Statutory and Judicial Basis of Corporate Personality in Nigeria
Section 42 of CAMA 2020 provides that upon incorporation, a company becomes a body corporate with perpetual succession and the power to sue and be sued in its corporate name. This statutory provision affirms the principle of separate legal personality.4
Nigerian courts have long upheld this doctrine. In Marina Nominees Ltd v FBIR,5 the Supreme Court confirmed that a company is distinct from its shareholders. Similarly, in Union Bank of Nigeria Ltd v Penny-Mart Ltd,6 the Court reiterated that the liabilities of a company are not automatically those of its members.
Limits: Lifting or Piercing the Corporate Veil
Despite its sanctity, the doctrine of corporate personality is not absolute. Courts may disregard separate legal identity in cases of fraud, illegality, or where the company serves as a façade. In Oboh & Anor v. Nigeria Football League Ltd & Ors7, the Court held that the veil may be pierced to prevent abuse of corporate structures. CAMA 2020 also envisages instances where directors and members may be personally liable, particularly in cases of fraudulent or reckless trading.8
The Shell Cases: Ogale, Bille and Okpabi Litigation
The persistent environmental challenges observed in the Ogale and Bille communities of Rivers State, Nigeria, exemplify the broader ecological and socio-economic issues affecting oil-producing areas within the Niger Delta region. Over several decades, community members have reported incidents of environmental pollution, degradation of livelihoods, and contamination of water resources associated with oil spills. The Shell Petroleum Development Company of Nigeria Ltd (SPDC)—formerly a subsidiary of Shell Plc (previously Royal Dutch Shell Plc), now acquired by Renaissance Africa Energy Company Ltd, remains the subject of ongoing legal proceedings concerning alleged environmental impacts arising from activities undertaken during the period of SPDC's ownership.
In June 2025, the UK High Court delivered a landmark decision in Ogale & Bille v Shell Plc and SPDC,9 deepening the debate on parent company liability and transnational corporate accountability. Justice May held that Shell Plc, the UK parent company, could be jointly liable with its former Nigerian subsidiary, SPDC, for long-standing oil pollution in the Niger Delta.10 The Court dismissed Shell's arguments that liability rested solely with SPDC and that the claims were statute-barred under Nigerian law, holding instead that ongoing pollution and failure to remediate created continuing causes of action.11
This judgment builds on the UK Supreme Court's decision in Okpabi v Royal Dutch Shell Plc,12 which recognised that a parent company may owe a duty of care where it exercises significant control or oversight over a subsidiary's operations.
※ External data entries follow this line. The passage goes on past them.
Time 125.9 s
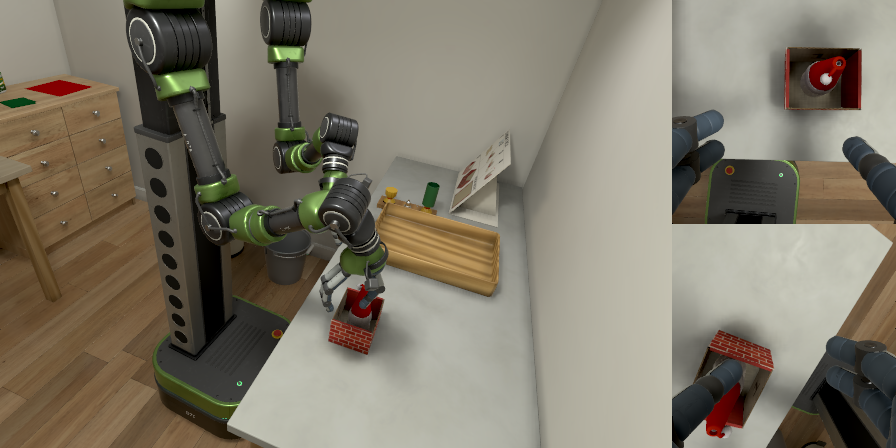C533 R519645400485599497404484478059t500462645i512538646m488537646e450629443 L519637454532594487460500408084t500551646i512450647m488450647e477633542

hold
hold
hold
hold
The High Court reaffirmed that Shell Plc's centralised environmental policies linked it directly to the harmful activities of SPDC in Ogale and Bille.
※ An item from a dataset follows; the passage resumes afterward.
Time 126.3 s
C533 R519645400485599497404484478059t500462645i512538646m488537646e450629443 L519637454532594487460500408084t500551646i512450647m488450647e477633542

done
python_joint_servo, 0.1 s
Implications for Nigerian Corporate Law
The Okpabi, Ogale and Bille cases collectively mark a pivotal moment in the evolution of corporate accountability for environmental harm. They demonstrate a judicial willingness to extend liability beyond national borders and to scrutinise the role of parent companies in the operations of their subsidiaries. The decisions not only reshape transnational tort litigation but also carry profound implications for Nigerian environmental and corporate law. In particular, the cases have the following implications:
- Expanded Parent Company Liability
The rulings affirm that multinational parent companies may be held directly liable where they exercise significant operational control or policy oversight over their subsidiaries. The UK Supreme Court in Okpabi v Royal Dutch Shell Plc13 and the 2025 High Court decision recognised that such control can give rise to a direct duty of care owed to affected communities and individuals, thereby narrowing the protective scope of the doctrine of separate legal personality.14
- Growth of Transnational Litigation
The cases illustrate how Nigerian communities, faced with weak domestic enforcement mechanisms, increasingly turn to foreign courts for remedies. This trend highlights the growing internationalisation of corporate human rights litigation, where victims of environmental degradation can access justice beyond national borders.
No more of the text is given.